Peer Reviewed Publications on the World Wide Web
Along with SLU Libraries collections students can use several searches and directories to identify and even access peer reviewed articles published on the World Wide Web. Now, be forewarned, scholarship as manifest on the Internet can be a thing apart from that on the shelves upstairs or down in ODY. One needs to keep in mind what constitutes a scholarly article as one navigates and assesses the myriad of publications—and half publications—that make up the Internet. Given that, there is scholarly material available “out there” that can drive any project. The following are searches or directories that can be of use in tracking this material down.
Google Scholar
http://scholar.google.com
Google Scholar is an extremely effective search for scholarship from across the academic disciplines. Like most things in this life, Google Scholar has its advantages and disadvantages. What Google Scholar does is search the open web for scholarly material, and it also indexes a number of databases from commercial publishers like JSTOR with whom Google has worked out a deal. There is a very useful utility that links to similar web sites, and an even more useful utility that provides a list of materials which have cited a given record in a results list. What one has to watch with Google scholar is that, in contrast with “ordinary Google,” it does not always provide full text. Many of the results in a Google Scholar search are to citations. Also, Google has never been very clear about what they consider scholarship. One has to read and assess critically when reviewing results from a Google Scholar search, still, this is a very helpful manifestation of Google.
Directory of Open Access Journals
http://www.doaj.org/
Sponsored by the Lund University Libraries (Lund Sweden), this is a list of peer reviewed journals published without subscription restrictions on the World Wide Web. The range of journals speaks to all the academic disciplines, and they are, as a rule, published by academic departments, organizations, libraries, and the like. The quality and upkeep of the journals varies greatly: some are active and ongoing projects, while others have clearly fallen into disrepair.
Duke University NGO Research Guide
http://library.duke.edu/research/subject/guides/ngo_guide/
This guide provides an overview of Non-Governmental Organizations as information sources. They are major sponsors of research and statistical publications for topics that include world development, world affairs, economics, demographics, environmental policy, and social justice. These are players like the EU and UN, and have long established reputations for publishing authoritative research.
HighWire Press Journals
http://highwire.stanford.edu/lists/freeart.dtl
An ongoing Stanford University project to create an open access model for publishing research in the sciences. Many branches of the sciences are represented in the HighWire journals. A substantive number of the journals are completely represented, some have access to a greater or lesser extent of the content (just what is available is clearly indicated). Health and medical research are particularly well represented.
Infomine
http://infomine.ucr.edu/
Infomine was established in 1994 to be ” a virtual library of Internet resources relevant to faculty, students, and research staff at the university level.” It was created and is maintained by librarians from a number of universities across the United States.
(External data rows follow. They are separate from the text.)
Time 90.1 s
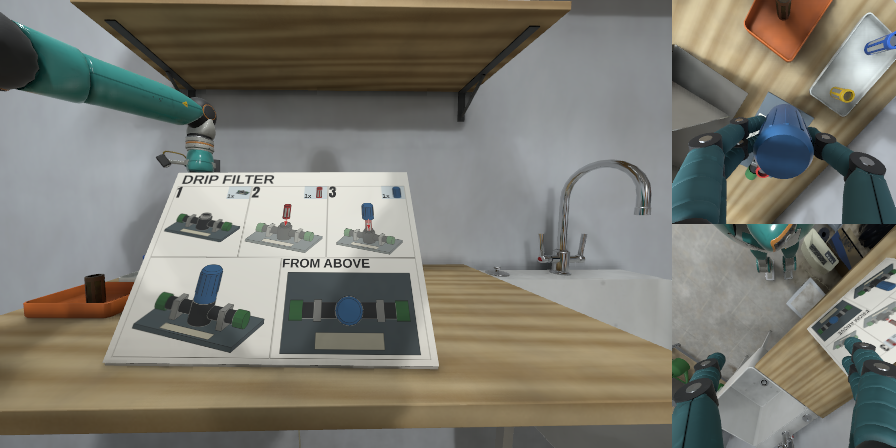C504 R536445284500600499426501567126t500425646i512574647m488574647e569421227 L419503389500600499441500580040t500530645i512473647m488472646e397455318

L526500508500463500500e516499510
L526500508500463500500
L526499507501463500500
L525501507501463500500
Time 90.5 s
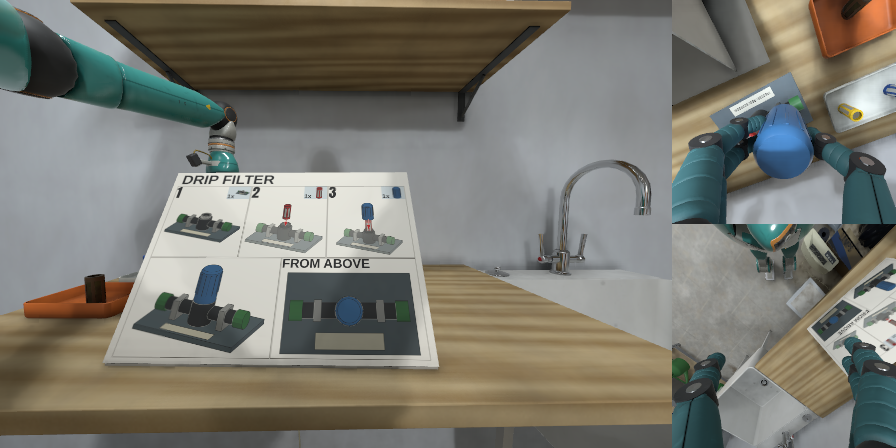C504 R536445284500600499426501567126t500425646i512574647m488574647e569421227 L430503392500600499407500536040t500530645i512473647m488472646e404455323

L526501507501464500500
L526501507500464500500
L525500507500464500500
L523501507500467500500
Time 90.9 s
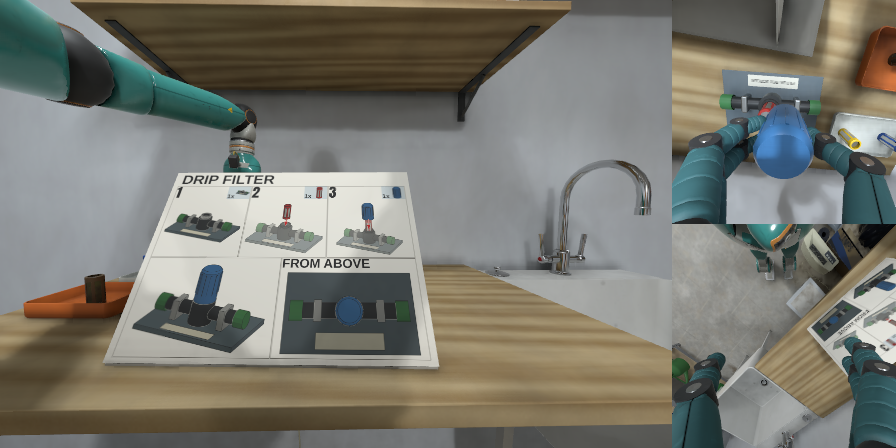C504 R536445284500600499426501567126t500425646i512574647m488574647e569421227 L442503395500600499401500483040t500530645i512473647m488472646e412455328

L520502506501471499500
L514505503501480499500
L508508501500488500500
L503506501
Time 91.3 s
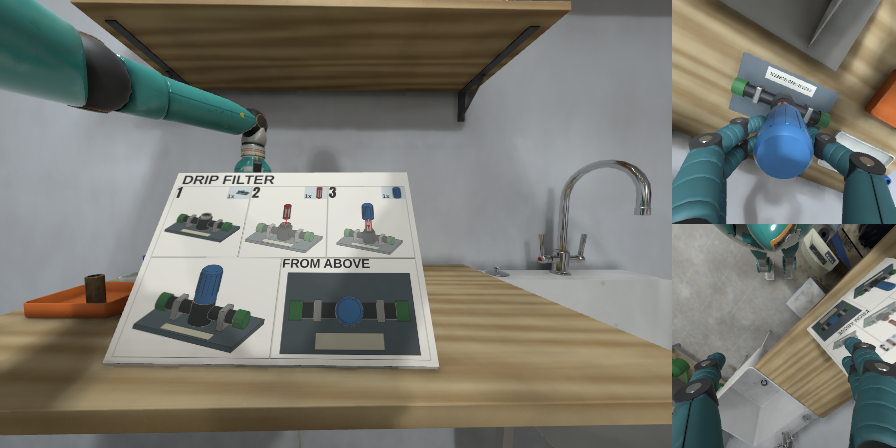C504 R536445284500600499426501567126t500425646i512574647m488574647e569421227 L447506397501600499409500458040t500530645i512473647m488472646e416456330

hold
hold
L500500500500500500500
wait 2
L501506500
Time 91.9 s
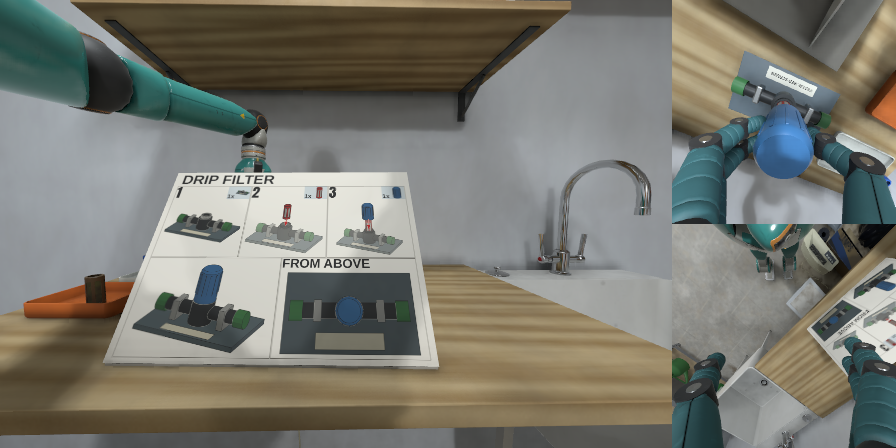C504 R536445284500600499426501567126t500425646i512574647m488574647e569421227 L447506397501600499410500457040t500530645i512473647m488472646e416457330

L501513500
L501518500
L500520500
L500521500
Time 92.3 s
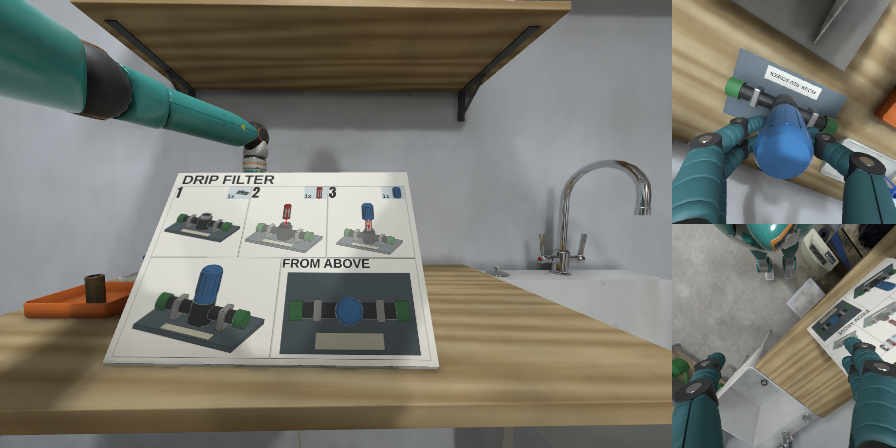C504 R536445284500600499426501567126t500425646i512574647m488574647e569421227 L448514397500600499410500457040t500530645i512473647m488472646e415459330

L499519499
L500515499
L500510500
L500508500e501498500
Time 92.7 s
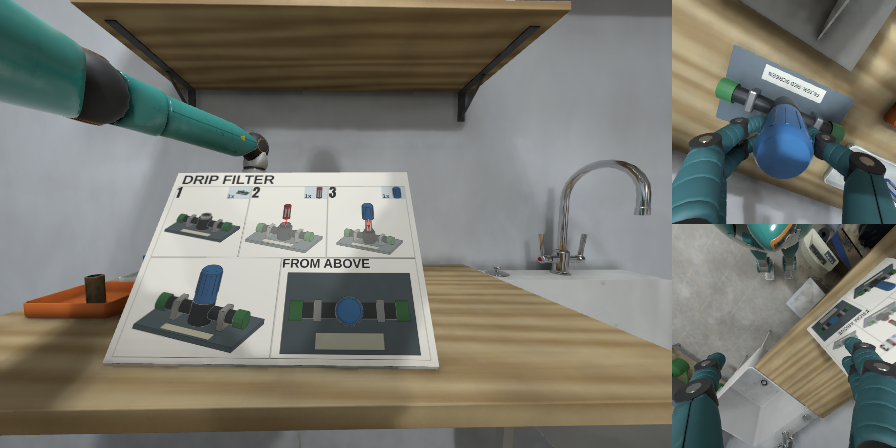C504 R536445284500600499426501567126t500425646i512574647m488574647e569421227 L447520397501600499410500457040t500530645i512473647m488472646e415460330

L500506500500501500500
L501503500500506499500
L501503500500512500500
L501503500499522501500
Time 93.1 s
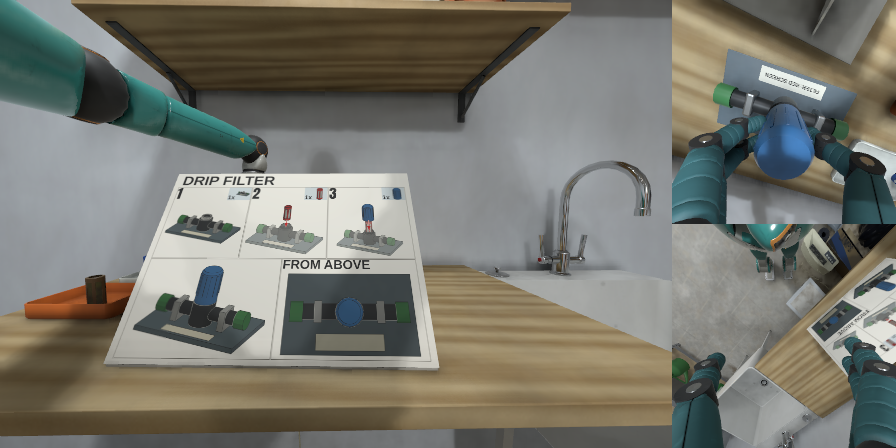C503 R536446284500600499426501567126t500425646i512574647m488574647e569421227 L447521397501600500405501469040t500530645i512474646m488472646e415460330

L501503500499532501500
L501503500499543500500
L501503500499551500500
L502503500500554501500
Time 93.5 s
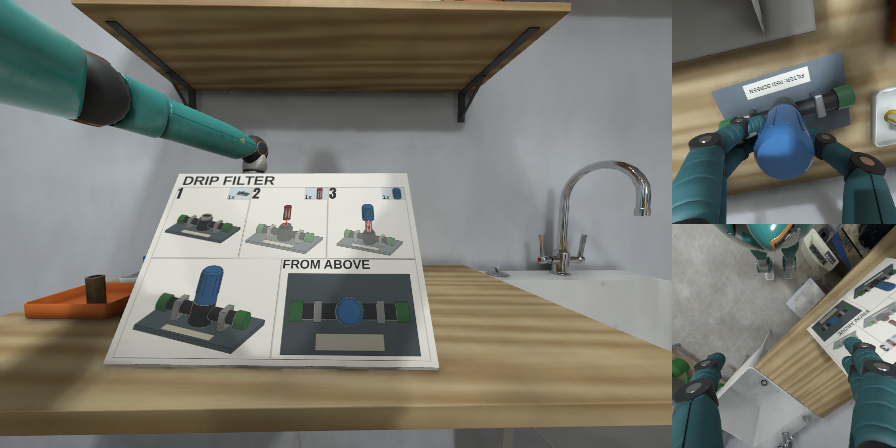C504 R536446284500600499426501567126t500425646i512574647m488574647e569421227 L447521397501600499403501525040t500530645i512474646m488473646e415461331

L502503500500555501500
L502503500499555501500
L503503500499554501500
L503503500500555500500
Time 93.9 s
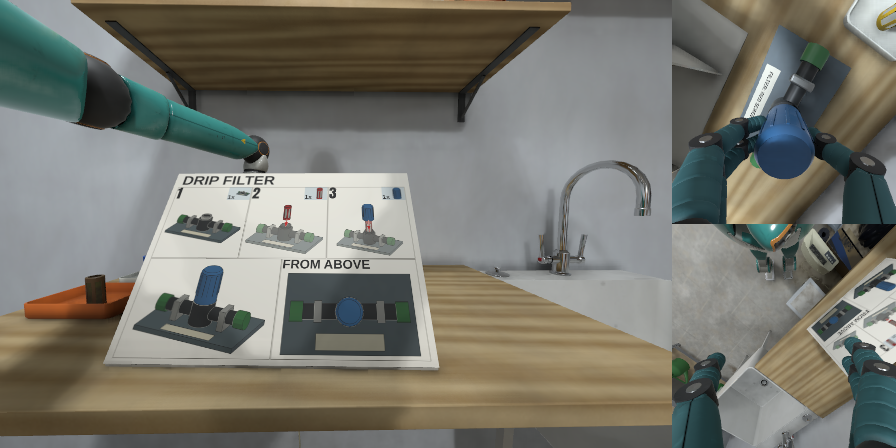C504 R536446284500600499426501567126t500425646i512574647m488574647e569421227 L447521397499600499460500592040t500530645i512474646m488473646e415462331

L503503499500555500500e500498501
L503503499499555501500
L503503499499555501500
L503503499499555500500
Its scope goes beyond peer reviewed journals: it indexes all sorts of things including fairly informal publications, but it is still a major online, edited, academic resource.
Sciences.gov
http://www.science.gov/
This is a meta-search of U.S. Government databases that are available on the open web. These databases index a considerable body of research in education, health, and the sciences. The United States is a major sponsor of research in all these areas, and these databases are a major access point for tax-funded research. Some major government databases like ERIC, AGRICOLA, and PubMed are available on the SLU Libraries web site.